Hence the negative sequence component is canceled out in Eq. 9 as further expressed in Eq. 10.

v_{α β}^{p} = \frac{v}{[1 - e^{- j 2 θ_{d}}]} = \frac{1}{2} [\frac{[v_{α β} (ω t) - e^{- j θ_{d}} v_{α β} (ω t - θ_{d})] (1 - e^{j 2 θ_{d}})}{1 - \cos (2 θ_{d})}] (10)

Therefore, the negative component canceled out is expressed by Eq. 11.

v_{α β}^{n} = \frac{1}{2} [\frac{[v_{α β} (ω t) - e^{j θ_{d}} v_{α β} (ω t - θ_{d})] (1 - e^{- j 2 θ_{d}})}{1 - \cos (2 θ_{d})}] (11)

The positive and negative sequence components are similar to that of traditional DSC provided that the delay angle in Eqs. 10 and 11 approaches zero, as expressed in Eq. 8. Hence a time delay of f_s/N seconds, which corresponds to the θ_d as given in Eq. 8. Thus, at the exact delay angle θ_dπ/2, the output of the traditional DSC is achieved. However, the delay can be made greater than 5 ms with noise.

Suppose

\begin{matrix} a = v_{α} - v_{α}^{θ_{d}} \cos θ_{d} - v_{β}^{θ_{d}} \sin θ_{d} \\ b = v_{β} - v_{β}^{θ_{d}} \cos θ_{d} + v_{α}^{θ_{d}} \sin θ_{d} \\ c = v_{α} - v_{α}^{θ_{d}} \cos θ_{d} + v_{β}^{θ_{d}} \sin θ_{d} \\ d = v_{β} - v_{β}^{θ_{d}} \cos θ_{d} - v_{α}^{θ_{d}} \sin θ_{d} \end{matrix}} (12)

therefore, the sequence component estimates in the stationary reference frame are given as Eqs. 13–16.

v_{α}^{p} = \frac{1}{2} [\frac{a - a \cos (2 θ_{d}) + b \sin (2 θ_{d})}{1 - \cos (2 θ_{d})}] (13)

v_{β}^{p} = \frac{1}{2} [\frac{b - b \cos (2 θ_{d}) - a \sin (2 θ_{d})}{1 - \cos (2 θ_{d})}] (14)

v_{α}^{p} = \frac{1}{2} [\frac{c - c \cos (2 θ_{d}) + d \sin (2 θ_{d})}{1 - \cos (2 θ_{d})}] (15)

v_{α}^{p} = \frac{1}{2} [\frac{d - d \cos (2 θ_{d}) - c \sin (2 θ_{d})}{1 - \cos (2 θ_{d})}] (16)

The proposed fast DSC deployed for the secondary control is given in Figure 2D. A transformation from αβ0 stationary reference frame to dq0 rotating reference frame is performed using Eq. 17.

v_{α} + j v_{β} = (v_{d} + j v_{q}) e^{j ω t} (17)

The positive and negative component voltage-independent control is done in conformity with their respective sequence references is expressed in Eq. 18:

Δ Q = (k_{p p} + \frac{k_{p p}}{s T_{i p}}) [v_{p}^{*} - v_{p}] + (k_{p n} + \frac{k_{p n}}{s T_{i n}}) [v_{n}^{*} - v_{n}], (18)

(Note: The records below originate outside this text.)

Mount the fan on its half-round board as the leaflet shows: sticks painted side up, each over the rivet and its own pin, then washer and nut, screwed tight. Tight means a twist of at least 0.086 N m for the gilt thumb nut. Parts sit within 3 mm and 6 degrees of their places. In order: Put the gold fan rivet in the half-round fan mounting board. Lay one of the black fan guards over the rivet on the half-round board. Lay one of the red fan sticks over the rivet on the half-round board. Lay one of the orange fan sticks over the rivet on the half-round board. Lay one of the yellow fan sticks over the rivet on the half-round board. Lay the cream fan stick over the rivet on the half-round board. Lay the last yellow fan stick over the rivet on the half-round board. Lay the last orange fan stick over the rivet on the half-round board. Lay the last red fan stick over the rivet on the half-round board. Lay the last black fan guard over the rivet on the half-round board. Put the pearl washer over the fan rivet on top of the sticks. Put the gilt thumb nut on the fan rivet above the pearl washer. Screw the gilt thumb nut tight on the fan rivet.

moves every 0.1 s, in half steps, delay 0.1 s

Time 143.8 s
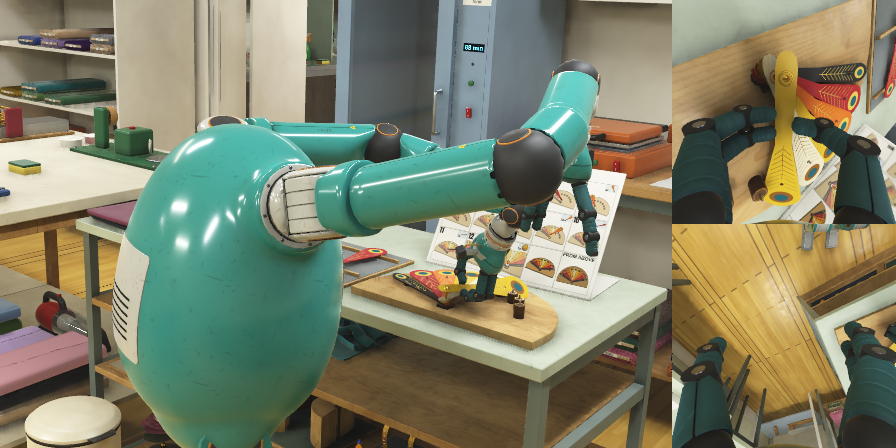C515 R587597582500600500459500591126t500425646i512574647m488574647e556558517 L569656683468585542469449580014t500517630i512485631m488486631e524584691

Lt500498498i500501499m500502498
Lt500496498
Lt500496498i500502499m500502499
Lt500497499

where k_pp and k_pn are the PI control’s proportional gains for the positive sequence while k_ip and k_in are the integral gains in the negative sequence. In this work, grid supporting is required to aid grid voltage recovery by the reactive power injection, especially during faults in the grid. Furthermore, this injection will, in turn, contribute to the overall stability and reliability of the system. The mandatory reactive power injection (dynamic grid support) in meeting the grid code requirements is summarized in Eq. 19, according to the South African network code (Buraimoh et al., 2019). Consequently, the required reactive current injection under fault in the AC grid is guided by Eq. 19.

Q_{r e f} = {\begin{matrix} (1) \cdot Q_{N} & V_{g N} \leq 0.45 \\ (2.1 - 2.5 \cdot V_{g N}) \cdot Q_{N}, & 0.85 \geq V_{g N} > 0.45, \\ (0) \cdot Q_{N}, & V_{g N} > 0.85 \end{matrix} (19)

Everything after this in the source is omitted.